Stevie Rae took Aphrodite by the elbow and, with a grip that was maybe firmer than technically necessary, guided her to the door in Damien's dorm room. At the doorway she paused and both girls looked back at the bed, where Damien was curled up with Duchess and his cat, Cameron. Boy, dog, and cat had finally, just minutes before, fallen into a sleep induced by grief and exhaustion.
Silently, Stevie Rae pointed her finger from Aphrodite to the hallway. Aphrodite sneered. Stevie Rae crossed her arms and planted herself.
"Outside," she mouthed, "now." Then she followed her out of the room and closed the door softly behind them. "And keep your dang voice down out here, too," Stevie Rae whispered fiercely.
"Fine. I'll keep it down. Jack is dead and no one has called Z?" she repeated her question, much less loudly.
"No. I haven't exactly had time. Damien has been hysterical. Duchess has been hysterical. The school's in a dang uproar.
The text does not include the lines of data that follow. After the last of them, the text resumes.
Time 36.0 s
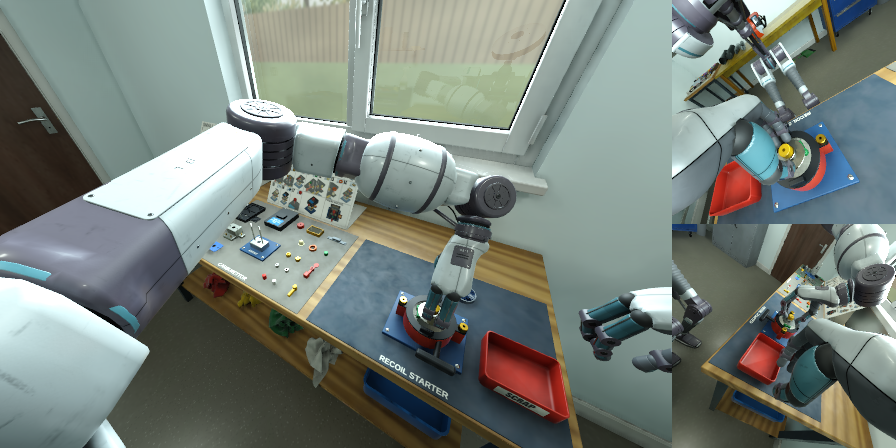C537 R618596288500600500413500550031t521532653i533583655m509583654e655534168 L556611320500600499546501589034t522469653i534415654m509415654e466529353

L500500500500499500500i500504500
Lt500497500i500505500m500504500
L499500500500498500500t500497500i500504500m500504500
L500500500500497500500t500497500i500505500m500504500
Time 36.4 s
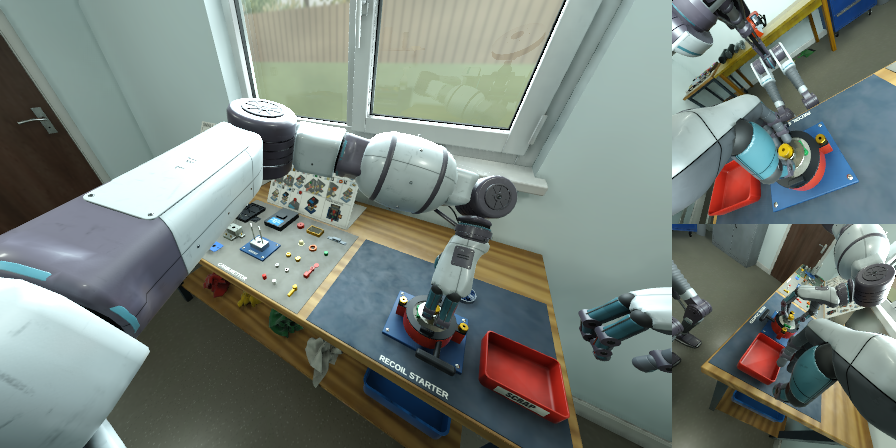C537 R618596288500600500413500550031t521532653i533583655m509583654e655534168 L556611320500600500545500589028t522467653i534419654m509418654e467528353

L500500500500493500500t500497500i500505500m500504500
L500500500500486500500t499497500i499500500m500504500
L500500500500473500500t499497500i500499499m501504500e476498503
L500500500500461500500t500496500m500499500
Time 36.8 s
I'm the only effing High Priestess who isn't, supposedly, locked away in her room praying or whatever, so I've been busy handling the shit storm out here and the fact that a really nice boy just died."
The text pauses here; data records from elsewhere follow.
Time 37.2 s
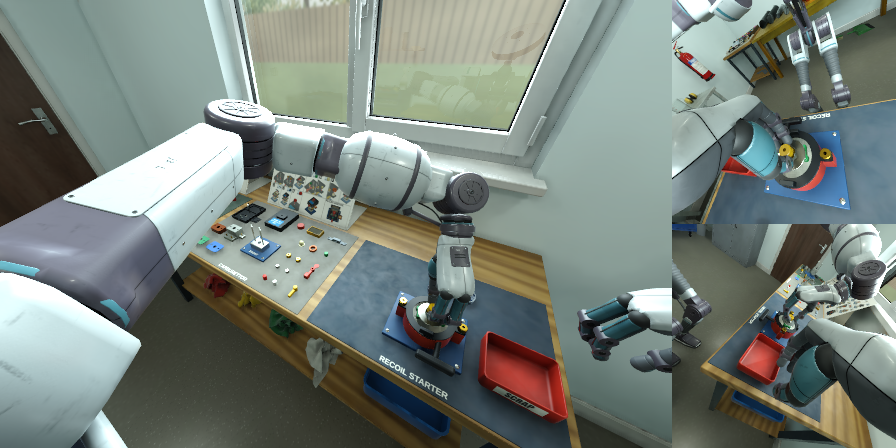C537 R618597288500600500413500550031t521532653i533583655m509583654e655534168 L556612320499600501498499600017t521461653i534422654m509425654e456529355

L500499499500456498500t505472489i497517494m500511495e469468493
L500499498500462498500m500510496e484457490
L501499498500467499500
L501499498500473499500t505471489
"Yeah, I understand that and I'm sad, too, and all, but Zoey needs to get here and get here now. If you were too busy to do it, then you should have let one of the professors call her. The sooner she knows the sooner she'll be on her way here." Darius hurried up to them and took Aphrodite's hand.
"It was Neferet, right? That bitch killed Jack," Aphrodite asked him.
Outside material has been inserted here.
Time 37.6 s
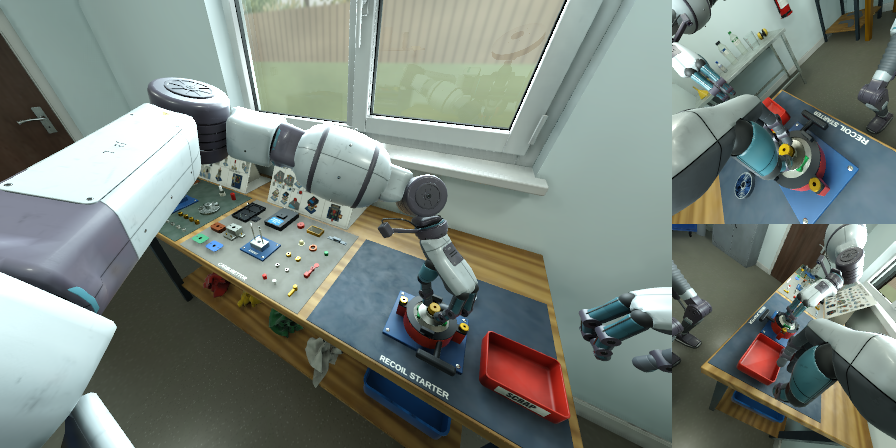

"Not possible," Darius and Stevie Rae said together. Stevie Rae flashed Aphrodite an annoyed I told you so look as Darius went on to explain. "Neferet was, indeed, in the school Council Meeting when Jack fell from the ladder. Not only did Damien see Jack fall, but another witness corroborates the time. Drew Partain was crossing the grounds when he heard the music Jack was singing to. He said he only heard part of the song because the bell clock on Nyx's Temple began chiming midnight, or at least that was why he thought he didn't hear any more of Jack's voice."
"But really that's when Jack died," Stevie Rae said, her voice gone hard and flat because that was the only way she could keep from sounding as shaky as she felt.
"Yes, the timing is right," Darius said.
"And you're sure Neferet was in the meeting then?" Aphrodite said.
"I heard the clock gonging while she was talking," Stevie Rae said.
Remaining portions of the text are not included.